- Directed by: Christian M. Taylor
- Written by: Christian M. Taylor
- Produced by: Jim Frohna Jane Miller
- Starring: Virginia McKenna Rodney Hudson
- Cinematography: Joaquín Baca-Asay
- Edited by: Christian M. Taylor
- Music by: Rosalie Coopman
- Release date: January 1992;
- Running time: 28 minutes
- Country: United States
- Language: English

= The Lady in Waiting =

1992 American short film

The Lady in Waiting is a 1992 short film written and directed by Christian M. Taylor and starring Virginia McKenna as Miss Peach, an elderly woman living alongside her drag queen neighbor Scarlet in a New York apartment, played by Rodney Hudson, who unexpectedly bond during a blackout.

==Cast==
- Virginia McKenna as Miss Peach
- Rodney Hudson as Scarlet, a drag queen
- Beth McGee-Russell as Sarah
- Emma Wilson as Chambermaid

==Reception==
The Lady in Waiting, which was Taylor’s thesis film for New York University, won the Student Academy Award Gold Medal for a Narrative, and was nominated for the Academy Award for Best Live Action Short Film at the 65th Academy Awards ceremony.

Director Christian Taylor had been hoping to turn this short into a feature film, with a full synopsis and even a cast listing found on Sundance Film Festival’s website. Priscilla Pointer and Courtney B. Vance had been eyed to play Ms. Peach and Scarlet, respectively. The feature film never got made.

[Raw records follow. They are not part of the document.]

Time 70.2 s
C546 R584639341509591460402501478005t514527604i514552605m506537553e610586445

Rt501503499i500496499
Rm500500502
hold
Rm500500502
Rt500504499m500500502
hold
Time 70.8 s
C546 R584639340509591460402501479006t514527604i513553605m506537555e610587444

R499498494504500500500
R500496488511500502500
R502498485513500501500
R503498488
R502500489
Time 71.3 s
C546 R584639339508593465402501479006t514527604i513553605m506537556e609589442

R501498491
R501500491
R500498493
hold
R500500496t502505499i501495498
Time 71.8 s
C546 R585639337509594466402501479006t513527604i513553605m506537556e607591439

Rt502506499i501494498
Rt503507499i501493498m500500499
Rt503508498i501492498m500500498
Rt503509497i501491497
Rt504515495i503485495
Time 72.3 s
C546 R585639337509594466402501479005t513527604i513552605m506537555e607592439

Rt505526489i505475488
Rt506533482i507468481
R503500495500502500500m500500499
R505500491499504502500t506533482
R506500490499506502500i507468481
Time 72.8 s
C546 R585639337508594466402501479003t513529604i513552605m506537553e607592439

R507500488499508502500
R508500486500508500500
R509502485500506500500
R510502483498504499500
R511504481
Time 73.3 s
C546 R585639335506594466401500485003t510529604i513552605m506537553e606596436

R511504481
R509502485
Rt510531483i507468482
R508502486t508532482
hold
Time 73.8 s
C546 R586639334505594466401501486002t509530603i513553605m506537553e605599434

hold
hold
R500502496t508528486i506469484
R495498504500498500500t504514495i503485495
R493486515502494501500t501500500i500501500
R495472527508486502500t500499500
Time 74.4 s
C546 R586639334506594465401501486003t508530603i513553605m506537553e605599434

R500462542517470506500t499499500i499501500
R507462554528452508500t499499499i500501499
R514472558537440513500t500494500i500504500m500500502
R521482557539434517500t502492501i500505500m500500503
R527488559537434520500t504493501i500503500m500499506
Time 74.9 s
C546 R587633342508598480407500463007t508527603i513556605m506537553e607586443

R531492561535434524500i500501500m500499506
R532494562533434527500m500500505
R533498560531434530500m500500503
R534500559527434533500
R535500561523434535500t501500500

In a retrospective 2023 review on PinkNews by Aysia Iftikhar, the film is praised for its progressive themes and depiction of two unlikely foes forming a unique friendship, with Iftikhar writing: "It made history as one of a handful of LGBTQ+ themed films to ever be nominated in the best live-action short category at the Academy Awards; and despite being largely forgotten in pop culture, it’s undoubtedly a hidden gem."